Aujourd’hui que les facultés sont rentrées dans le rang pour cause de préparation et de validation des examens plus que de renoncement à une opposition frontale à la réforme des universités (autonomie, statuts, masterisation), certains n’hésitent pas à mettre en cause le « processus de Bologne » comme responsable initial du malaise actuel.

A huit jours d’un scrutin européen peu mobilisateur, la question mérite d’être posée. En effet, la grogne dans l’enseignement supérieur ne s’est pas limitée à la France, mais a gagné aussi en Italie où l’on portait en procession dans les rues l’effigie de la ministre Gelmini, en Espagne où l’on pointait du doigt l’augmentation inconsidérée des frais d’inscription, en Grèce où les kouloukoufori ont fait leur apparition (1).

Or, s’il avait été appliqué correctement, le processus de Bologne aurait sans doute été un exemple d’intégration et d’identification européenne.
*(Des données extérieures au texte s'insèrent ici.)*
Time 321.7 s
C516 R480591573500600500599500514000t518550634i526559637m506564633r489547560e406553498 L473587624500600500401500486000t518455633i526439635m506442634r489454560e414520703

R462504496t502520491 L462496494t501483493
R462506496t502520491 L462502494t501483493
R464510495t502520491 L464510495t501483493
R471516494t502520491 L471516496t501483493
Né d’une déclaration commune des ministres chargés de l’enseignement supérieur à la conférence de Bologne le 19 juin 1999, le processus visait, dans un domaine délaissé jusque-là par l’UE, à construire d’ici 2010 un espace européen de l’enseignement supérieur, organisé autour d’un cadre commun de cycles d’études (court pour la licence en 3 ans, long pour un master en deux ans suivi le cas échéant d’un doctorat en 3 ans, système dit 3/5/8 ou L/M/D), d’une harmonisation des diplômes délivrés afin de les faire reconnaître comme équivalents partout en Europe et d’un système commun de crédits afin de promouvoir la mobilité des étudiants en leur permettant de suivre des études dans plusieurs universités européennes pour compléter leur formation.

On imagine le résultat sur une génération : au lieu d’avoir des citoyens arc-boutés sur leurs savoir-faire nationaux, on n’aurait plus que des européens parfaitement adaptés aux changements et conscients de leurs différences nationales autant que de leur identité européenne. D’ailleurs, à aucun moment, il ne s’est agi de créer un système universitaire unique mais de reconnaître les systèmes nationaux dans un cadre harmonisé.

Curieusement, même si la mise en œuvre du cadre commun n'est pas allée sans difficulté, compte tenu des spécificités de chaque Etat membre, ce n’est pas là-dessus que la grogne s'est focalisée mais sur des mesures nationales d’application jugées indispensables par les Etats bien que non demandées à Bologne :

- ainsi, l’Espagne de Jose Luis Zapatero a vite réalisé qu’accroître les moyens des universités par le biais de frais d’inscription exorbitants entrainerait une sélection par l’argent incompatible avec l’accès de tous à tous les savoirs, d’où sa décision d’augmenter en contrepartie le nombre de boursiers.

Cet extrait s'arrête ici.